Farragut permaneció en el mismo sitio. Oía música y voces de las radios y la televisión. En la ventana aún había luz. El Pollo número dos despertó de pronto y dijo: —Mira, Zeke, no tengo ningún miedo de morir. Sé que eso parece mentira y cuando la gente solía decirme que como ya le había sentido el gusto a la muerte no la temía, yo pensaba que hablaba sin categoría, sin ninguna categoría. Me parecía que si uno hablaba así no tenía clase, era como pensar que uno se veía hermoso en un espejo; esa porquería de que uno no tiene miedo a la muerte indica poca clase. Cómo puede decirse que uno no tiene miedo de abandonar la fiesta si es como una fiesta, incluso cuando parece jodida; incluso las salchichas y el arroz saben bien cuando uno tiene hambre, incluso un barrote de hierro es bueno para tocar, y es agradable dormir. Es como una fiesta incluso en máxima seguridad, ¿y quién quiere salir de una fiesta para meterse en algo que nadie conoce? Si uno piensa así no tiene categoría. Pero siento que estuve por aquí más de cincuenta y dos años. Sé que me crees más joven. Todos lo creen, pero en realidad tengo cincuenta y dos. Pero mira tu caso, por ejemplo. Nunca hiciste nada por mí. Y mira el Cornudo, por ejemplo. Hizo todo por mí. Me consigue cigarrillos, papel, comida de la calle, y me llevo bien con él, pero no me gusta. Lo que quiero decir es que no aprendí todo lo que sé por experiencia. Tú me gustas y el Cornudo no me gusta, y eso es todo, y entonces imagino que seguramente entré en esta vida con los recuerdos de otra vida, y entonces seguro que pasaré a otra cosa y sabes algo, Zeke, sabes algo, tengo muchos deseos de ver cómo será, tengo muchísimos deseos. No quiero hablar como esos rayados que no tienen categoría, uno de esos rayados que andan por ahí diciendo que como ya le conocen el gusto a la muerte no tienen miedo, ni un poco de miedo. Yo tengo categoría. Quiero decir que si ahora mismo, ahora mismo me sacaran de aquí y me pusieran frente a un pelotón de fusilamiento saldría riéndome, y no quiero decir una risa amarga o triste, quiero decir una auténtica risa. Iría allí y bailaría con mucha elegancia, y con suerte tendría una buena erección, y después, cuando oyeran la orden de fuego yo abriría los brazos para que no se perdiese una sola bala, para aprovechar bien los tiros, y después caería, pero caería un hombre muy feliz porque estoy sumamente interesado en saber qué vendrá después. Estoy muy interesado en saber qué vendrá después.

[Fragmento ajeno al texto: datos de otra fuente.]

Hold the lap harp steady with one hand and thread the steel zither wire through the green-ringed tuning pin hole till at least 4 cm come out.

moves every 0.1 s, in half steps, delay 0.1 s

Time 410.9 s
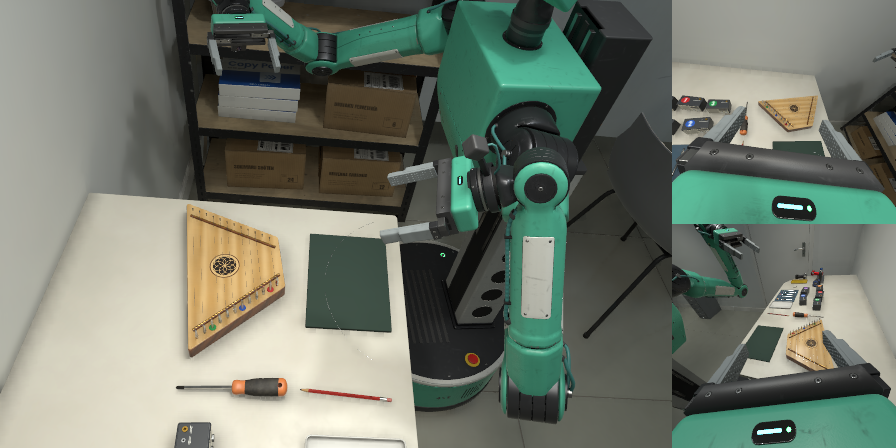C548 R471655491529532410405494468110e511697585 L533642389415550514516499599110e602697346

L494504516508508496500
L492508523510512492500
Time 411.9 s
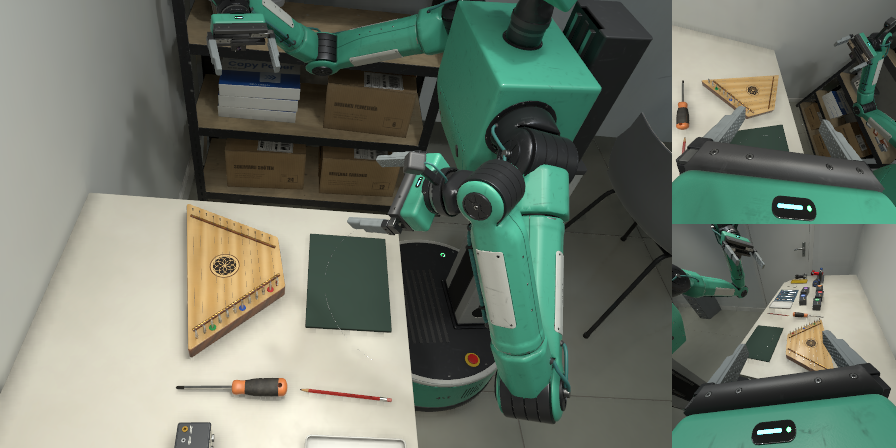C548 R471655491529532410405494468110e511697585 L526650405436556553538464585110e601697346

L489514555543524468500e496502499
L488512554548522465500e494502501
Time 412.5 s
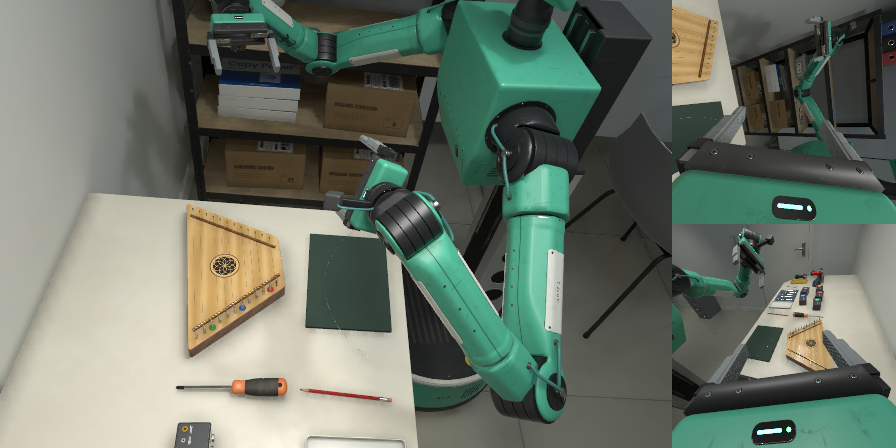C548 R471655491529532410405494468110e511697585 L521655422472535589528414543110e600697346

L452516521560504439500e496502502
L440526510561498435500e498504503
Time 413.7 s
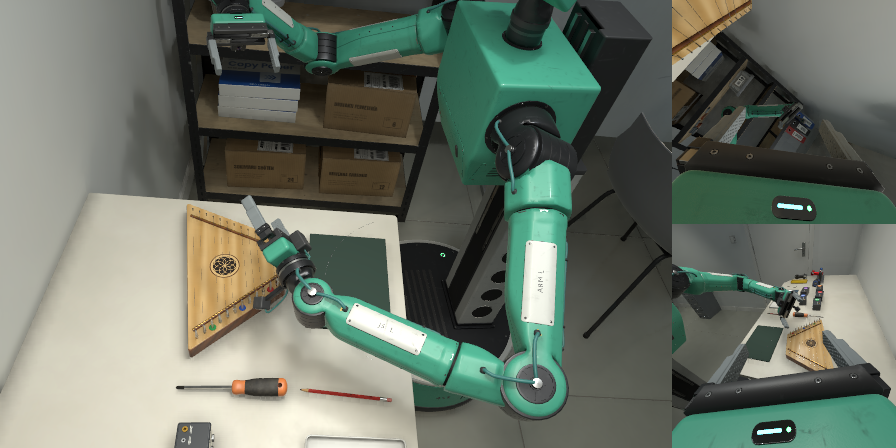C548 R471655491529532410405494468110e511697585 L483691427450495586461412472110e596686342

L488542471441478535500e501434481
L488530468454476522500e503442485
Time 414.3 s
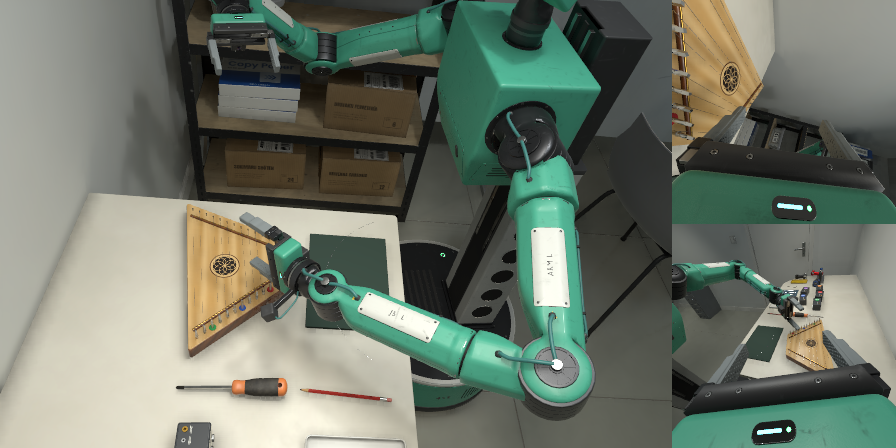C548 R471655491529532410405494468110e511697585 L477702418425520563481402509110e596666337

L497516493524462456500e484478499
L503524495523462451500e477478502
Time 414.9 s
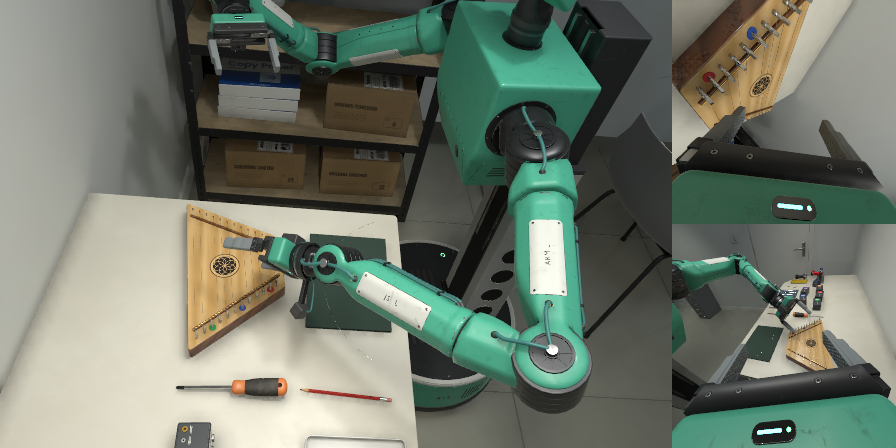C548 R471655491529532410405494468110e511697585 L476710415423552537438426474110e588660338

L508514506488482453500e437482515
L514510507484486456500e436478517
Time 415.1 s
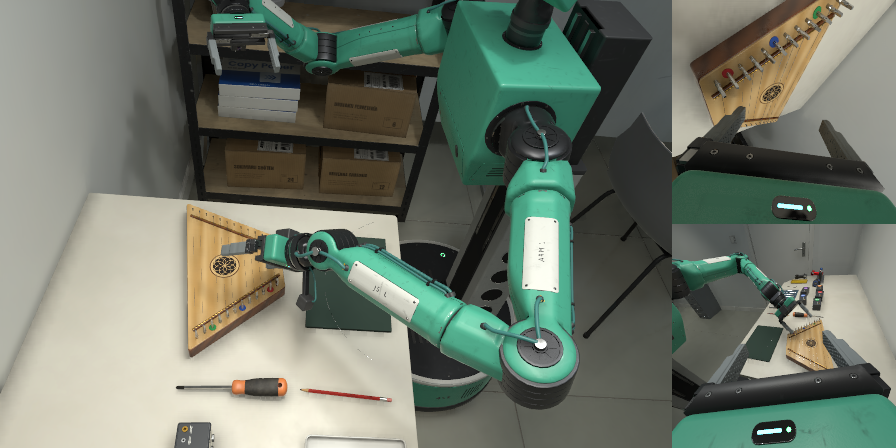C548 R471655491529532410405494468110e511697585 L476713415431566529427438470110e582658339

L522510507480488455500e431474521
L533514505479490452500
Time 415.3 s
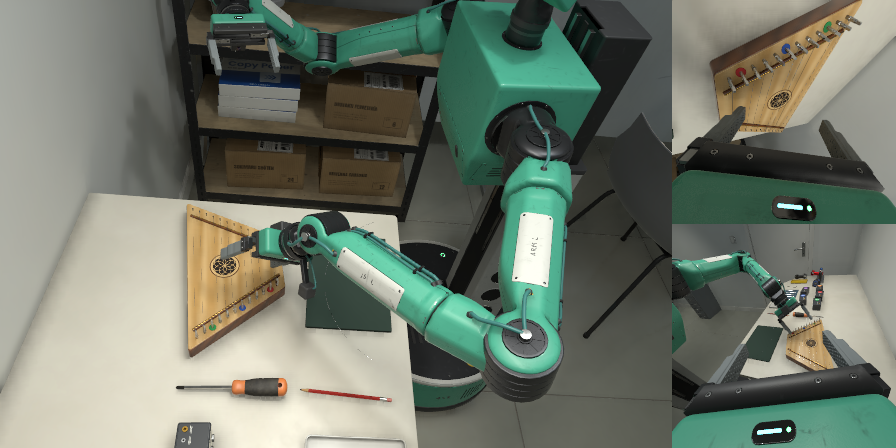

Aún había un poco de luz en la ventana. De la radio de Ransome llegaba música bailable, y al final del corredor, en la televisión, podía ver a un grupo de personas que tenían problemas. Un viejo se embriagaba con el pasado. Un joven se embriagaba con el futuro. Había una mujer joven que tenía problemas con sus amantes, y se veía a una vieja ocultando botellas de ginebra en cajas de sombreros, refrigeradores y cajones de escritorio. Por las ventanas, más allá de las cabezas y los hombros, Farragut pudo ver olas rompiendo en un playa blanca, y las calles de una aldea y los árboles de un bosque, pero ¿por qué permanecían todos en un cuarto, peleando, cuando podían caminar hacia la tienda o realizar una excursión a los bosques, o ir a nadar al mar? Podían hacer todo esto. ¿Por qué se quedaban adentro? ¿Por qué no atendían el llamado del mar, y Farragut oía a su llamado, imaginaba la claridad de la sal marina que se extendía sobre los bellos guijarros? El Pollo número dos roncaba ruidosamente, su respiración era gutural, o quizá era el estertor de la muerte.

Se hubiera dicho un instante conspirativo en su intensidad. Farragut se sentía perseguido, pero se adelantaba fácilmente a sus perseguidores. Se necesitaba astucia; y parecía que él tenía astucia, astucia y ternura. Se dirigió a la silla que estaba al lado de la cama del Pollo número dos y tomó en su mano la mano cálida del moribundo. Le parecía que de la presencia del Pollo número dos extraía un sentimiento profundo de libertad; parecía absorber algo que el Pollo número dos estaba dándole afectuosamente. Experimentó cierta incomodidad en el cachete derecho de sus nalgas, y medio incorporado, vio que se había sentado sobre la dentadura postiza del Pollo. —Oh, Pollo —exclamó—, me mordiste el culo. —Su risa fue la risa de la ternura más profunda, y después empezó a sollozar. Su sollozo era convulsivo, y lo siguió, y dejó que se agotara solo. Después, llamó a Chiquito. Chiquito vino sin hacer preguntas. —Llamaré a un médico —dijo. Entonces, viendo el brazo desnudo del Pollo con sus dibujos densos y descoloridos de tatuajes grises, dijo: —No creo que haya gastado dos mil en tatuajes, como dijo. Me parece que fueron más bien doscientos. Estranguló a una vieja. Ella tenía ochenta y dos dólares en un jarrón. —Después se marchó. La luz de la ventana se había extinguido. La música bailable y los malentendidos de la televisión continuaban sin pausa.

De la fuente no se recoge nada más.